I can't read your hyperbolically titled paywalled medium post, so idk if it has ...

ragingregard · 2025-10-31T21:25:05 1761945905

The above article is not convincing at all.

Nothing on infra costs, hardware throughput + capacity (accounting for hidden tokens) & depreciation, just a blind faith that pricing by providers "covers all costs and more". Naive estimate of 1000 tokens per search using some simplistic queries, exactly the kind of usage you don't need or want an LLM for. LLMs excel in complex queries with complex and long output. Doesn't account at all for chain-of-thought (hidden tokens) that count as output tokens by the providers but are not present in the output (surprise).

Completely skips the fact the vast majority of paid LLM users use fixed subscription pricing precisely because the API pay-per-use version would be multiples more expensive and therefore not economical.

Moving on.

logicprog · 2025-11-07T12:57:56 1762520276

> Nothing on infra costs, hardware throughput + capacity (accounting for hidden tokens) & depreciation

That's because it's coming at things from the other end: since we can't be sure exactly what companies are doing, we're just going to look at the actual market incentives and pricing available and try to work backwards from there. And to be fair, it also cites, for instance, deepseek's paper where they talk about what their power foot margins are on inference.

> just a blind faith that pricing by providers "covers all costs and more".

It's not blind faith.
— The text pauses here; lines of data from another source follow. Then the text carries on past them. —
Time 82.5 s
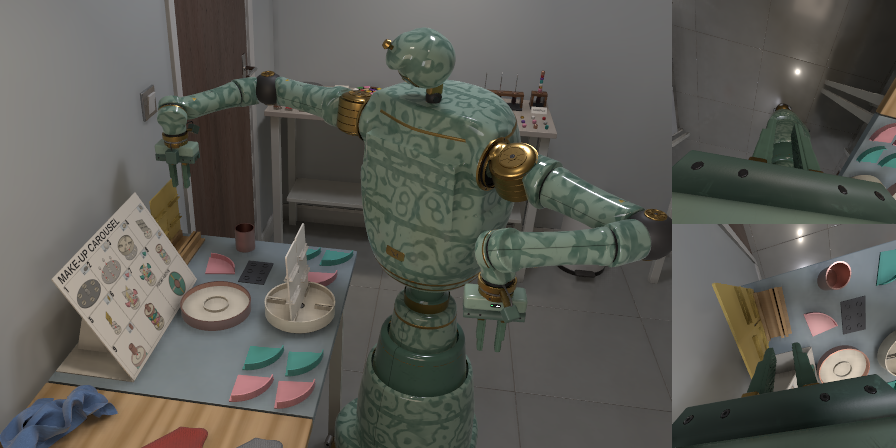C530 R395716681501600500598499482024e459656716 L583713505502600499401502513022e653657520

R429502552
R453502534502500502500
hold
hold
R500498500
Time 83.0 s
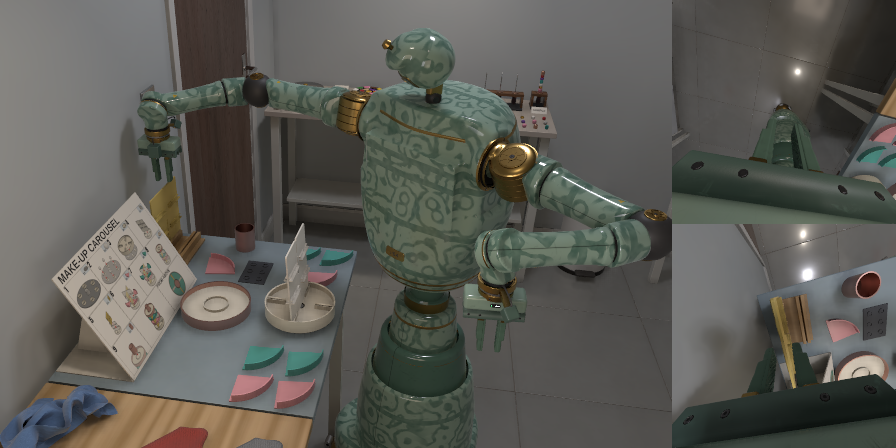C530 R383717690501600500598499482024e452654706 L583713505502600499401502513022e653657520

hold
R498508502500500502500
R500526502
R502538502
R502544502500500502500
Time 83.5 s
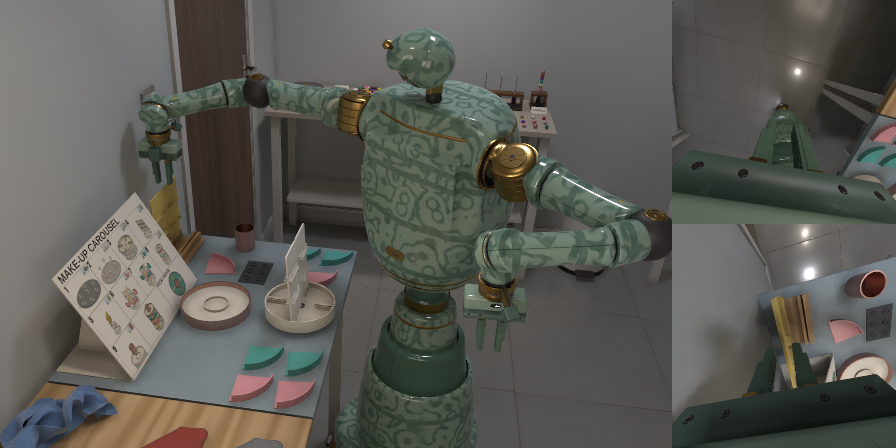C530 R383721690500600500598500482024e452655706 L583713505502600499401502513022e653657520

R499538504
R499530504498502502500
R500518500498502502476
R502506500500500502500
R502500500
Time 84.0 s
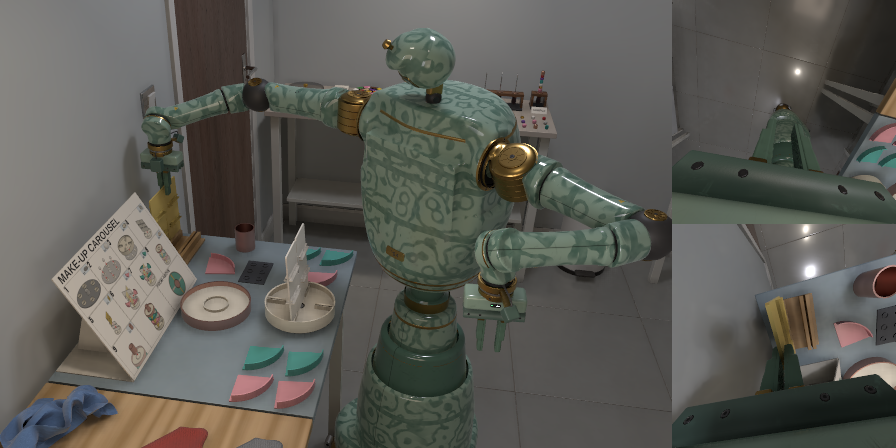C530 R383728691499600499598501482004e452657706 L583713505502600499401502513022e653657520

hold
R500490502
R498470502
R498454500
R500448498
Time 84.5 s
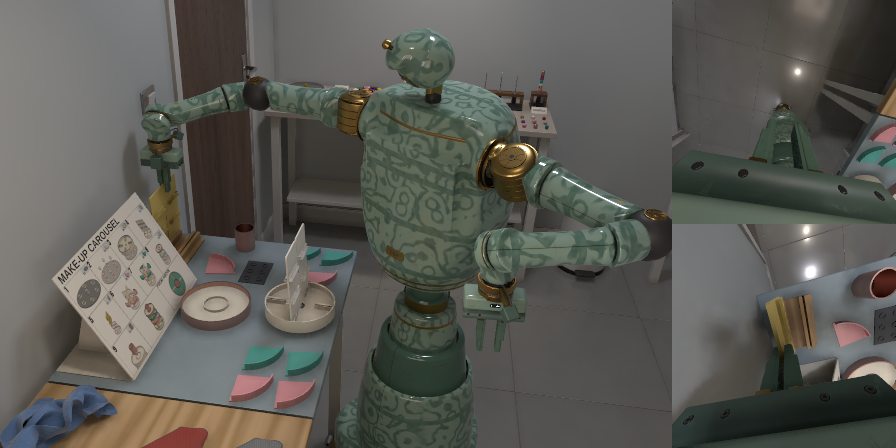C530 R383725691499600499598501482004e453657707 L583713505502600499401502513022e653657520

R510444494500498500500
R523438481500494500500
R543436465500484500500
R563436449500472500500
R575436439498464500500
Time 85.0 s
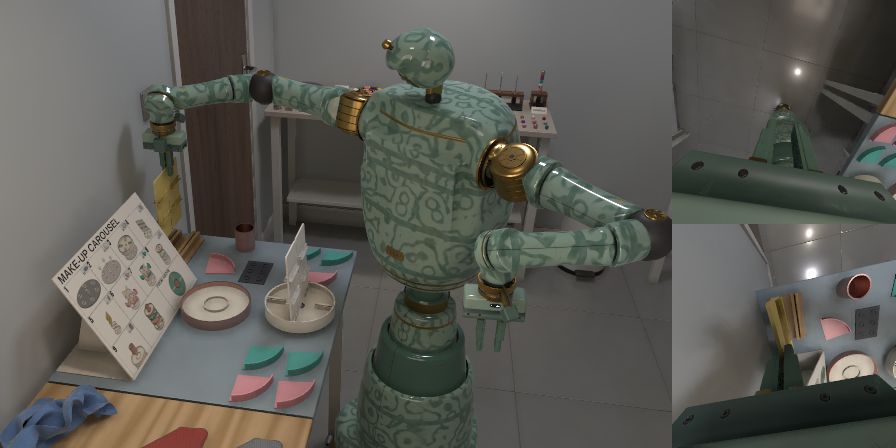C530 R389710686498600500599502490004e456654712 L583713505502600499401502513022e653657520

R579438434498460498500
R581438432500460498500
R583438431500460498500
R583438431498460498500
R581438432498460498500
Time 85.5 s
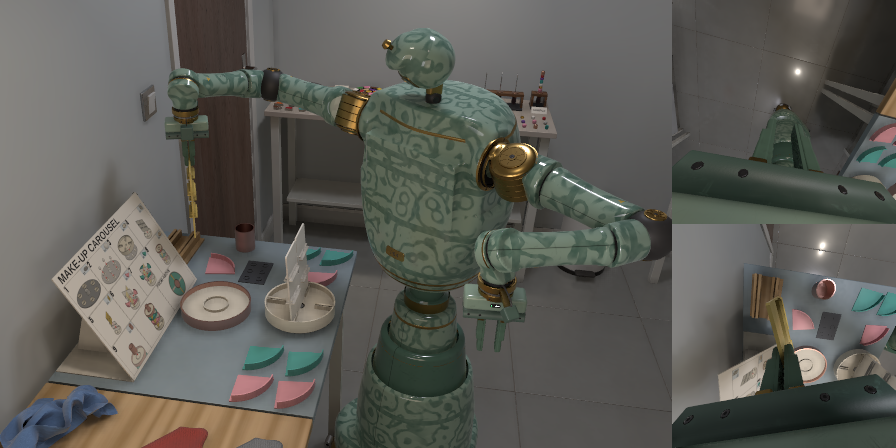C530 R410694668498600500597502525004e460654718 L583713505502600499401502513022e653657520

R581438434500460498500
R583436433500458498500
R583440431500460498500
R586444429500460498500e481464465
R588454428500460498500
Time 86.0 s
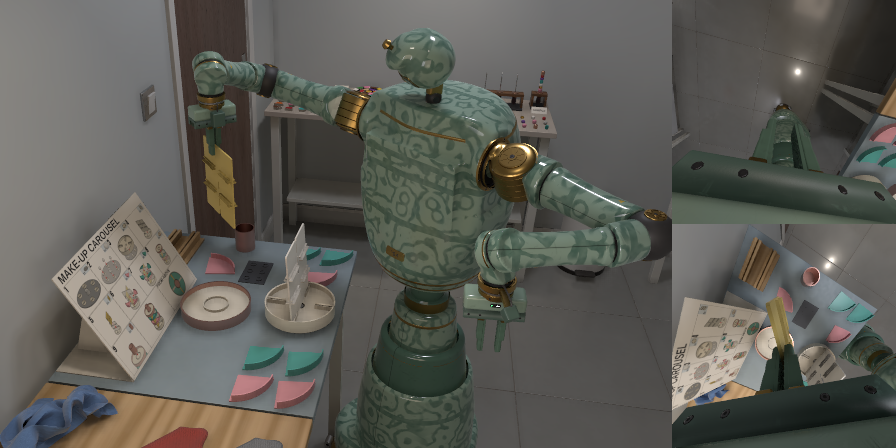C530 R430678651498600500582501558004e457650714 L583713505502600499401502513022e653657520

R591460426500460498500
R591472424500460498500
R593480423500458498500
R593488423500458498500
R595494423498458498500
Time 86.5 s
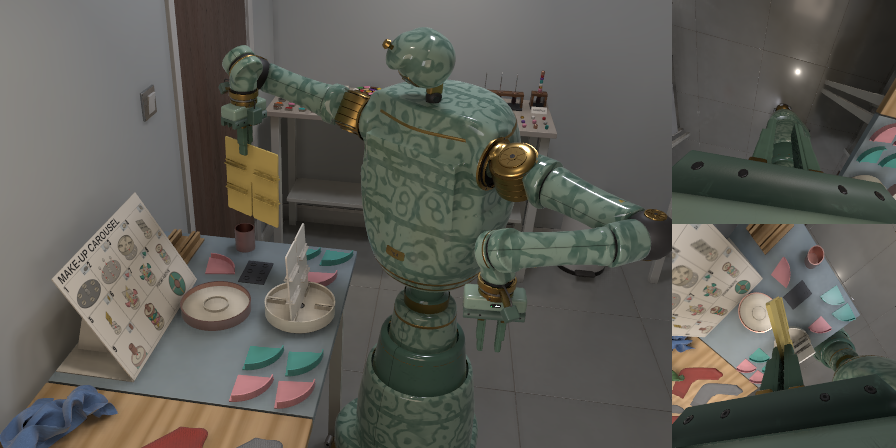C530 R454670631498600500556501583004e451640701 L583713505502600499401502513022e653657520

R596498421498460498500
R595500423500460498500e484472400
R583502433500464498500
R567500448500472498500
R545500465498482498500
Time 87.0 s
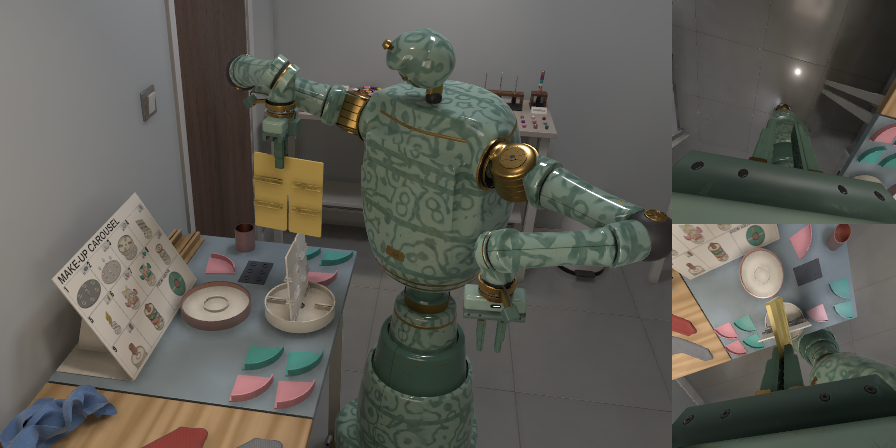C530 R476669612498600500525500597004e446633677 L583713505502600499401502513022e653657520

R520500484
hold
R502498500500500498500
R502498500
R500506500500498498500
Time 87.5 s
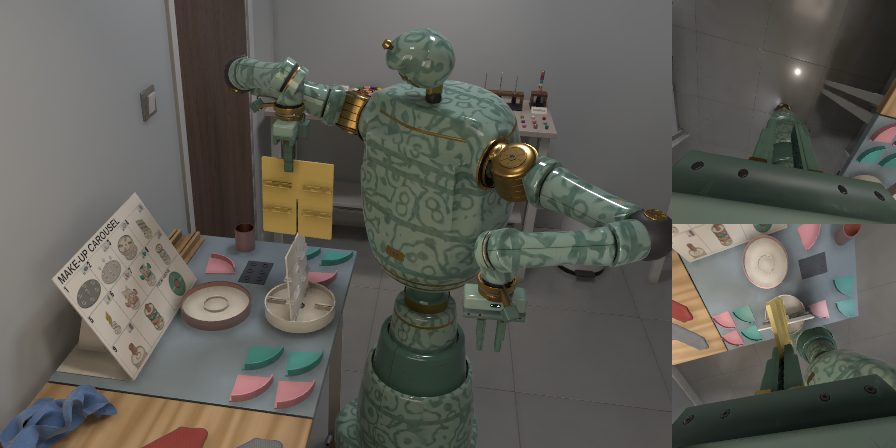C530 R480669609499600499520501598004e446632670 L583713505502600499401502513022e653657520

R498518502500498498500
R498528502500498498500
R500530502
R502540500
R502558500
I think they make a really good argument for why the pricing by providers almost certainly does cover all the costs and more. Again, including citing white papers by some of those providers.

> Naive estimate of 1000 tokens per search using some simplistic queries, exactly the kind of usage you don't need or want an LLM for.

Those token estimates were for comparing to search pricing to establish whether — relative to other things on the market — LLMs were expensive, so obviously they wanted to choose something where the domain is similar to search. That wasn't for determining whether inference was profitable or not in itself, and has absolutely no bearing on that.

> Doesn't account at all for chain-of-thought (hidden tokens) that count as output tokens by the providers but are not present in the output (surprise).

Most open-source providers provide thinking tokens in the output. Just separated by some tokens so that UI and agent software can separate it out if they want to. I believe the number of thinking tokens that Claude and GPT-5 use can be known as well: https://www.augmentcode.com/blog/developers-are-choosing-old... typically, chain of thought tokens are also factored into API pricing in terms of what tokens you're charged for. So I have no idea what this point is supposed to mean.

> Completely skips the fact the vast majority of paid LLM users use fixed subscription pricing precisely because the API pay-per-use version would be multiples more expensive and therefore not economical.

That doesn't mean that selling inference by subscription isn't profitable either! This is a common misunderstanding of how subscriptions work. With these AI inference subscriptions, your usage is capped to ensure that the company doesn't lose too much money on you. And then the goal is with the subscriptions that most people who have a subscription will end up on average using less inference than they paid for in order to pay for those who use more so that it will equal out. And that's assuming that the upper limit on the subscription usage is actually more costly than the subscription being paid itself, and that's a pretty big assumption.

If you want something that factors in subscriptions and also does the sort of first principles analysis you want, this is a good article:

https://martinalderson.com/posts/are-openai-and-anthropic-re...

And in my opinion it seems pretty clear that basically everyone who does any kind of analysis whether black box or first principles on this comes to the conclusion that you can very easily make money on inference. The only people coming to any other conclusion are those that just look at the finances of U.S. AI companies and draw conclusions on that without doing any kind of more detailed breakdown — exactly like the article you linked me, which now I have finally been able to read, thanks to someone posting the archive link, which isn't actually making any kind of case about the subscription or unit economics of token inference whatsoever, but is instead just basing its case on the massive overinvestment of specifically open AI into gigantic hyperscale data centers, which is unrelated to the specific economics of AI itself.